Tonight’s film Waiting for Armageddon documents a specific aspect of American Christianity, and while they are a large slice of the Christian pie in America, they are not representative of all Christians. But they are, IMO dangerous because of their influence and their agenda. Kindly keep in mind while discussing this to not paint all Christians with the same strokes.  Also please no ad hominen attacks and please as always be respectful of our guests and each other.

Too often there’s an urge to paint the tens of millions of Rapture-fixated Christians as quaint but harmless eccentrics who believe that one day a whole bunch of people, including hopefully themselves, will be sucked up into heaven to party with Jesus and eat popcorn while watching as the rest of the unbelieving sinful world suffers the Tribulations, cheering as flesh falls of people’s faces, and fires, hurricanes and other disasters destroy those who don’t accept Jesus as their savior. Heck there’s even video games about the Tribulations so you can experience what it feel like sitting on a cloud with God handling the remote control! As one Evangelical in Waiting for Armageddon says:

It’ll be fun!

But along with what is expressed as a voyeuristic, holier-than-thou desire to see other suffer for being  bad Christians–or non-Christians–is a very creepy agenda, an agenda which has been affecting Middle East policy and global politics for at least three decades. Waiting for Armagedon exposes the Evangelical, Christian Zionist agenda. Chip Berlet, Senior Research Analyst, Political Research Associates has this to say about the Christian Zionist plans for Israel, and especially the Temple Mount:

They don’t want a peace process. they want the to be Muslims evicted by the Jews, the Jews to rebuild the Temple of Solomon and then Christ to return and trump everyone.

One pastor states that once the Tribulations happen, the Jews will be happy to convert and accept Yeshua as their savior. Oy! And thus any effort for peace in the Middle East is perceived by this huge bloc of  believers as being part of the Antichrist’s bag of evil tricks.

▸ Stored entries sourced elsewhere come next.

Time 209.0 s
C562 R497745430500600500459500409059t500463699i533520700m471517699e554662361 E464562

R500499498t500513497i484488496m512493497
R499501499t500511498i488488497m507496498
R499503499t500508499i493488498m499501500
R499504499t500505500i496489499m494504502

There are at least 50 million Evangelical Christians in the United States, and you can find them at every level of government, from school boards to state and federal legislatures, and in the judicial and executive branches. When George W. Bush got tough on Israel, over 100,000 Evangelicals wrote him to complain, proving what one pastor says

There is no separation of church and state

The Christian Zionist movement is positioning themselves as persecuted members of society like the Jews under Hitler. But in reality, this group of “oppressed people” want to convert Jews to Christianity, and their activities are designed to claim Israel for Jesus so His Kingdom can be established on earth–once all the unbelievers are cast into the fiery lake. And with no irony, one pastor explains that Islam desires world domination. Well, guess what, so do these adherents of Christ.

It is astounding to hear software engineer and hardcore Evangelical Laura Bagg say,

If the Bible weren’t true, we wouldn’t be creating jet engines.

While Oklahoma resident Devonna Edwards  admits that because of the Rapture, she’ll never have grandchildren. In the meantime, pastors use a unique form of calendar math (each year is only 360 days) to prove Jesus’ return is imminent, then complain from the pulpit about post-modernism changing the meaning of words, though they  themselves have no problem completely re-jiggering ancient, lunar-based calendars to fit their agenda.

The filmmakers have allowed Christian Zionists to speak for themselves, and present as well thoughtful opposing views:

Daniel and Revelations were never meant to be scripts for those in power

There is a desire in this mindset have a self-fulfilling prophecy, and while

of that day and hour knoweth no man, no, not the angels of heaven, but my Father only

These Christian Zionists have no problem pushing the hands of the prophetic clock forward–and using Middle east policy to do so.

Waiting for Armageddon touches briefly on the subject of “Twelvers” the messianic Shiite belief system; that belief in the violent return of the Mahdi imam mirror the fundamentalists’ grisly scenario and shows there’s not that much difference between fundamentalist end of the world fury, whether Christian or Islamic.

Waiting for Armageddon reveals a huge subculture of war-loving, militaristic, anti-Judaism running through one of the largest Christian sects in America, a world view that is being exported around the world to 200 million people in 77 languages. And one, which if left unchecked, has very unpleasant ramifications for our world’s future.